Ms Devenny told the court a duck was on the grassed area near the play equipment when she and the children arrived at the park. It flew away and no children had reacted to the duck, said anything about the duck or chased the duck, Ms Devenny said.

She also described how Travis had disappeared moments after having morning tea.

Her five children had returned to the play equipment after morning tea, but 14-month-old Michaela had become upset and wanted more food. Ms Devenny sat down and fed her some yogurt, and Travis was on the “net” in the play equipment.

Ms Devenny finished feeding Michaela the yogurt.

“That is when I noticed Travis was gone,” she said.

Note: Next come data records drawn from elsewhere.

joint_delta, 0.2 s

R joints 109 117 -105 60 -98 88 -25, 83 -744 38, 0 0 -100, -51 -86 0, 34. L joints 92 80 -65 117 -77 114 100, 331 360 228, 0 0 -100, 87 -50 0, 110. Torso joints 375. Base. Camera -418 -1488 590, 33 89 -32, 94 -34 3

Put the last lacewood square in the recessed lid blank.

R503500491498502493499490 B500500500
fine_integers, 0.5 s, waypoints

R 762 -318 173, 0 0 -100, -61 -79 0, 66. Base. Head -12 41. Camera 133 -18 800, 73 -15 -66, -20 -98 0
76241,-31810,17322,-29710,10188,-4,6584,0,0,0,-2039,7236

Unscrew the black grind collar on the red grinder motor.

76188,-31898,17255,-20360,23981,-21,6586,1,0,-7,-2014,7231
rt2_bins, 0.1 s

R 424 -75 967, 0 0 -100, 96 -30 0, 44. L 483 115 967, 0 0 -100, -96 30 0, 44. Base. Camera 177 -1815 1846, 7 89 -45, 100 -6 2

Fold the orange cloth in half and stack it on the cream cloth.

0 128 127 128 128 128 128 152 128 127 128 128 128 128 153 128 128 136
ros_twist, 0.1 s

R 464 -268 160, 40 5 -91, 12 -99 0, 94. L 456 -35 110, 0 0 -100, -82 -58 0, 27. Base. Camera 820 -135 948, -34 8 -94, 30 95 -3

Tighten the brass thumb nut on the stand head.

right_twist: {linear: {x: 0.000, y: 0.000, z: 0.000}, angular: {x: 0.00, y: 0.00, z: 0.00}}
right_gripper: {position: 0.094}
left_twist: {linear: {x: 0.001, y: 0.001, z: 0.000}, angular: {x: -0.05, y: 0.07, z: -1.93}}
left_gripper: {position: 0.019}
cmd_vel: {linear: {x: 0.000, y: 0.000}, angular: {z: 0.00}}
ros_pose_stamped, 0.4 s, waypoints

The court also heard about an unspoken understanding that existed between carers when they brought their groups of children together for excursions.

There were 15 children and three carers at the park on the day of Travis' death.

“It was something you did all the time,” Ms Devenny said, referring to joint expeditions between carers.

“We went to the park all the time, we looked after our children, we supervised. I looked after my children and we also watched after everyone.”

Mr Gregg asked if Ms Devenny considered the children in her care to be her immediate responsibility.

“Yes,” Ms Devenny said.

He asked if the carers did take account of their fellow carers' children as well.

“If they fall over, you would assist them,” she said.

Mr Gregg asked, if one of the other carer's children left the play equipment area and went across the grass, would she do something about it?

“Of course ... I would get them back.”

And Ms Devenny said she would expect any other carer to do the same thing.

“We never had a discussion, it was what we did.”